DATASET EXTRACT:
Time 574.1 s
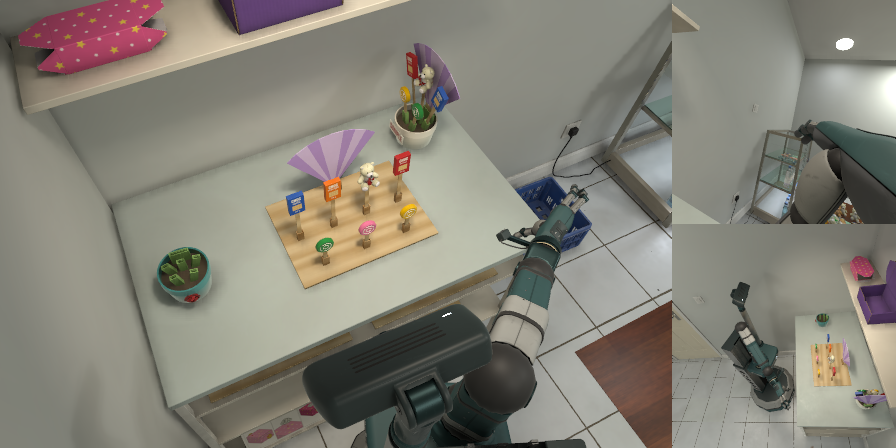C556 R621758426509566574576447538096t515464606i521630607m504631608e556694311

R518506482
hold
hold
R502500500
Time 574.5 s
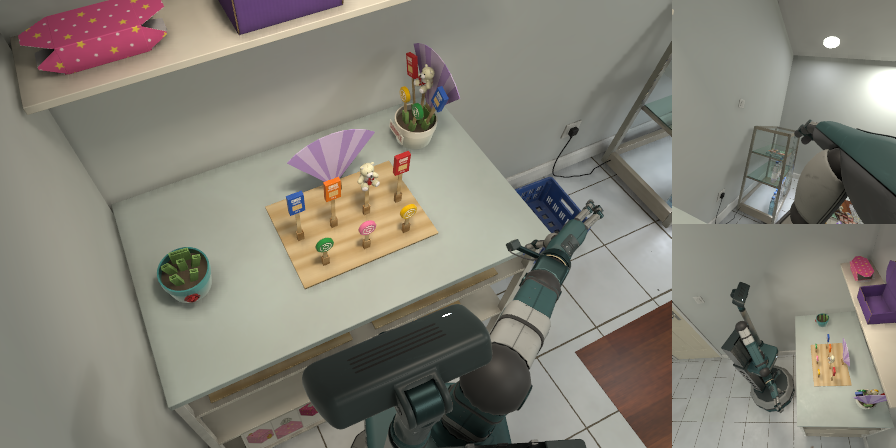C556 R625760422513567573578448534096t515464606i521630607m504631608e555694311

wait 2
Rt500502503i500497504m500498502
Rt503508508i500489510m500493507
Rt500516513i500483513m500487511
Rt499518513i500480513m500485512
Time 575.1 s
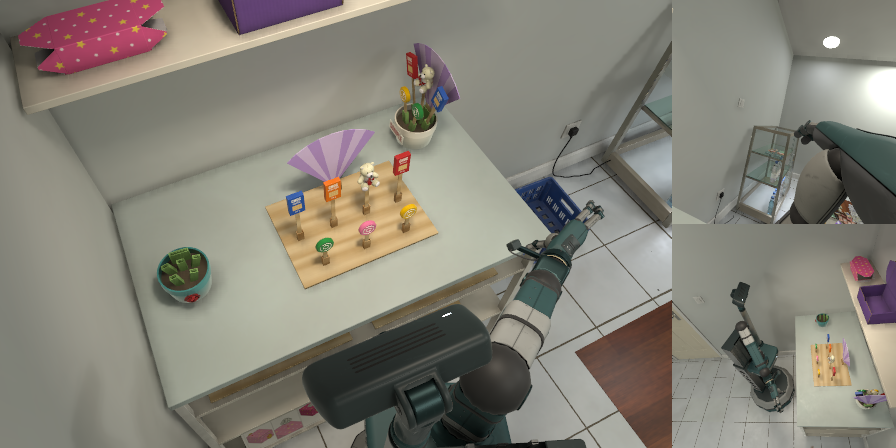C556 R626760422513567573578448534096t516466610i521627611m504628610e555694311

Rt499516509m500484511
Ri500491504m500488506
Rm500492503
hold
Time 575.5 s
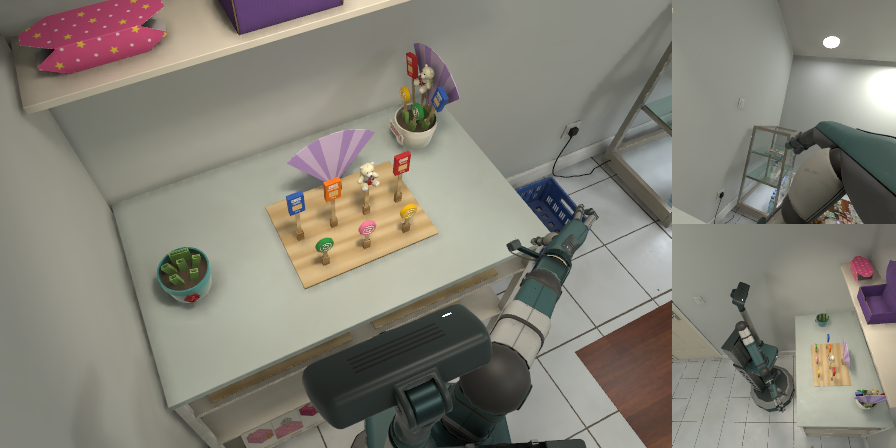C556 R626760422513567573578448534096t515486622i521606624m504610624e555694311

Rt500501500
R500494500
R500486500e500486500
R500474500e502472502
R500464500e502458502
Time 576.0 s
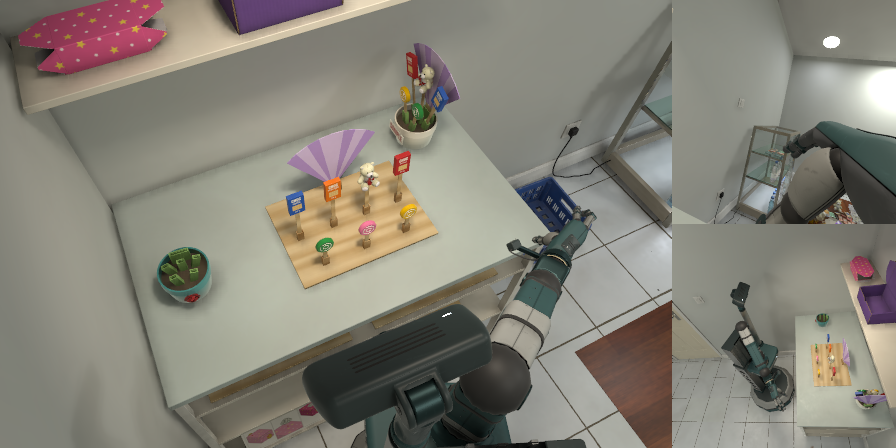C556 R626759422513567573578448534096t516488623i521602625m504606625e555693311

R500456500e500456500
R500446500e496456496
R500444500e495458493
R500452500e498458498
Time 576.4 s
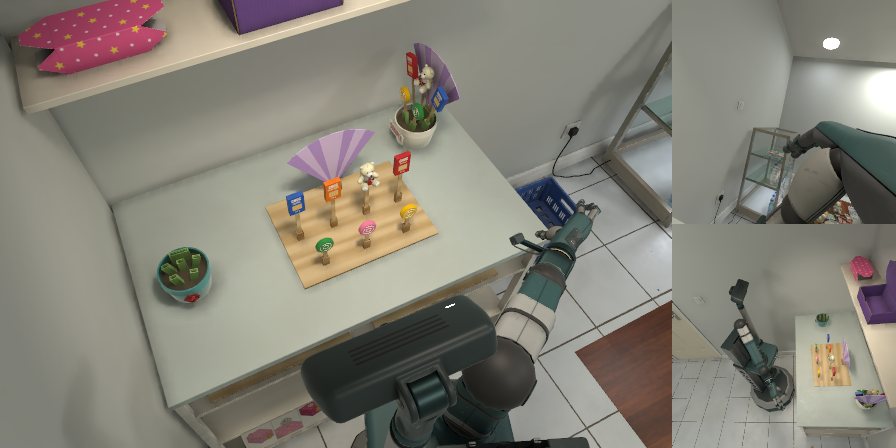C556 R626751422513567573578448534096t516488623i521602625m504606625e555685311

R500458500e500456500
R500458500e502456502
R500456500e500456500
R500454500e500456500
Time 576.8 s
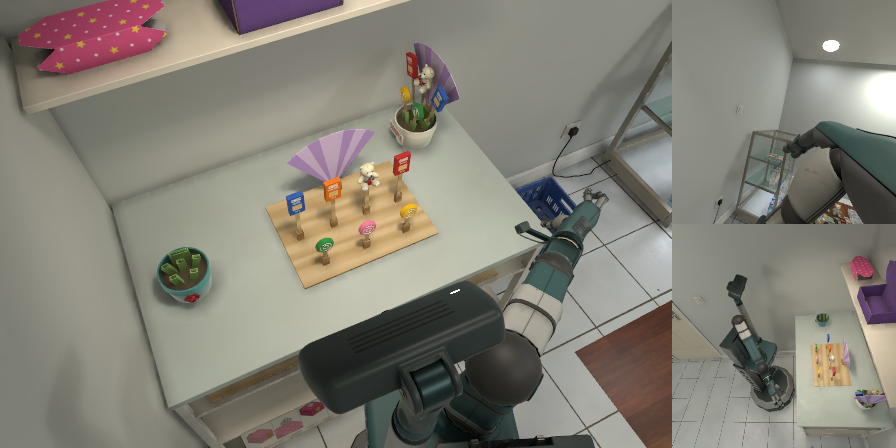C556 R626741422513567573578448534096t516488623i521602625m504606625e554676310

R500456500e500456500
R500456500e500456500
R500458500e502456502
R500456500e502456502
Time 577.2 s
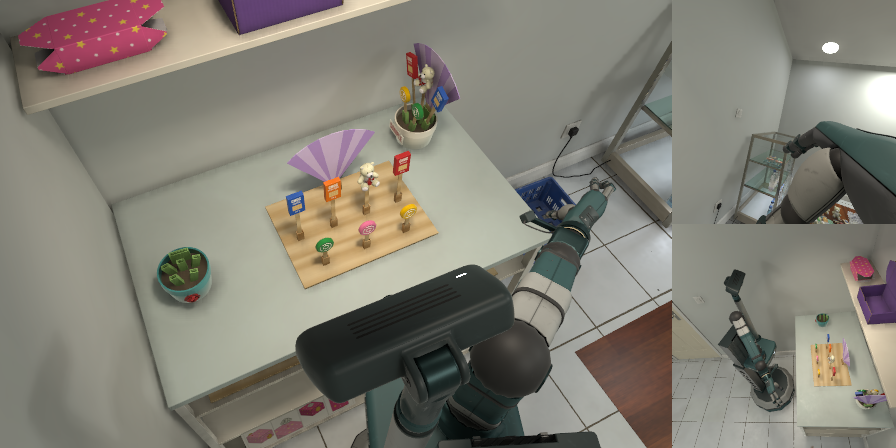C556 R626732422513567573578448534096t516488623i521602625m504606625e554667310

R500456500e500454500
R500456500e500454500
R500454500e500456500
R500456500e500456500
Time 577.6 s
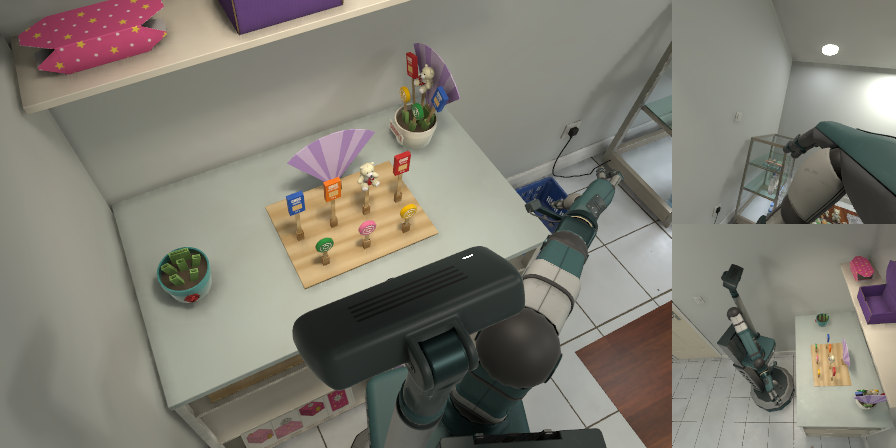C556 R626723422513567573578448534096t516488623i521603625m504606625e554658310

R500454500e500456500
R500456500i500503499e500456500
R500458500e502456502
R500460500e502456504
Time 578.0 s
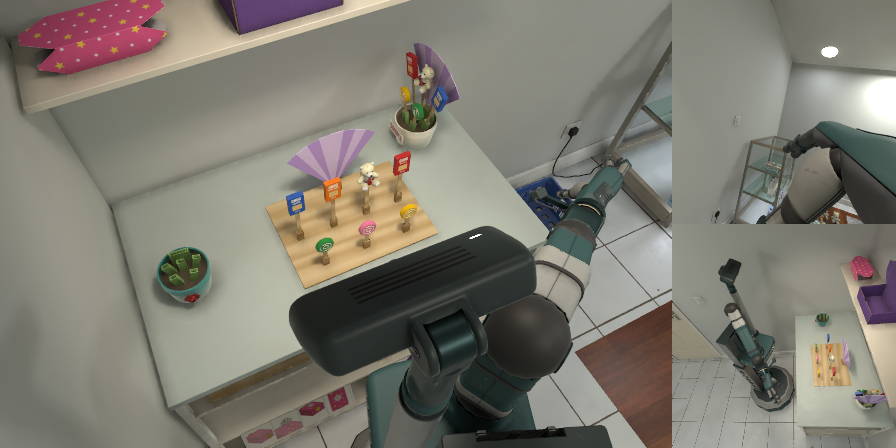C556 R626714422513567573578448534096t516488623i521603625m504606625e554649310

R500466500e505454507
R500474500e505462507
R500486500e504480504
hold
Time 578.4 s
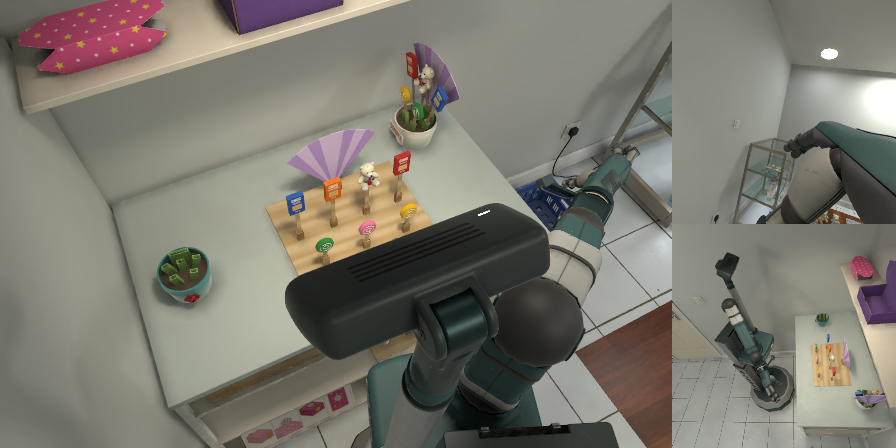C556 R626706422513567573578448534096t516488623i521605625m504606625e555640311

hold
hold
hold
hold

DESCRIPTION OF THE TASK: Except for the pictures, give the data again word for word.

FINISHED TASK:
Time 574.1 s
C556 R621758426509566574576447538096t515464606i521630607m504631608e556694311

R518506482
hold
hold
R502500500
Time 574.5 s
C556 R625760422513567573578448534096t515464606i521630607m504631608e555694311

wait 2
Rt500502503i500497504m500498502
Rt503508508i500489510m500493507
Rt500516513i500483513m500487511
Rt499518513i500480513m500485512
Time 575.1 s
C556 R626760422513567573578448534096t516466610i521627611m504628610e555694311

Rt499516509m500484511
Ri500491504m500488506
Rm500492503
hold
Time 575.5 s
C556 R626760422513567573578448534096t515486622i521606624m504610624e555694311

Rt500501500
R500494500
R500486500e500486500
R500474500e502472502
R500464500e502458502
Time 576.0 s
C556 R626759422513567573578448534096t516488623i521602625m504606625e555693311

R500456500e500456500
R500446500e496456496
R500444500e495458493
R500452500e498458498
Time 576.4 s
C556 R626751422513567573578448534096t516488623i521602625m504606625e555685311

R500458500e500456500
R500458500e502456502
R500456500e500456500
R500454500e500456500
Time 576.8 s
C556 R626741422513567573578448534096t516488623i521602625m504606625e554676310

R500456500e500456500
R500456500e500456500
R500458500e502456502
R500456500e502456502
Time 577.2 s
C556 R626732422513567573578448534096t516488623i521602625m504606625e554667310

R500456500e500454500
R500456500e500454500
R500454500e500456500
R500456500e500456500
Time 577.6 s
C556 R626723422513567573578448534096t516488623i521603625m504606625e554658310

R500454500e500456500
R500456500i500503499e500456500
R500458500e502456502
R500460500e502456504
Time 578.0 s
C556 R626714422513567573578448534096t516488623i521603625m504606625e554649310

R500466500e505454507
R500474500e505462507
R500486500e504480504
hold
Time 578.4 s
C556 R626706422513567573578448534096t516488623i521605625m504606625e555640311

hold
hold
hold
hold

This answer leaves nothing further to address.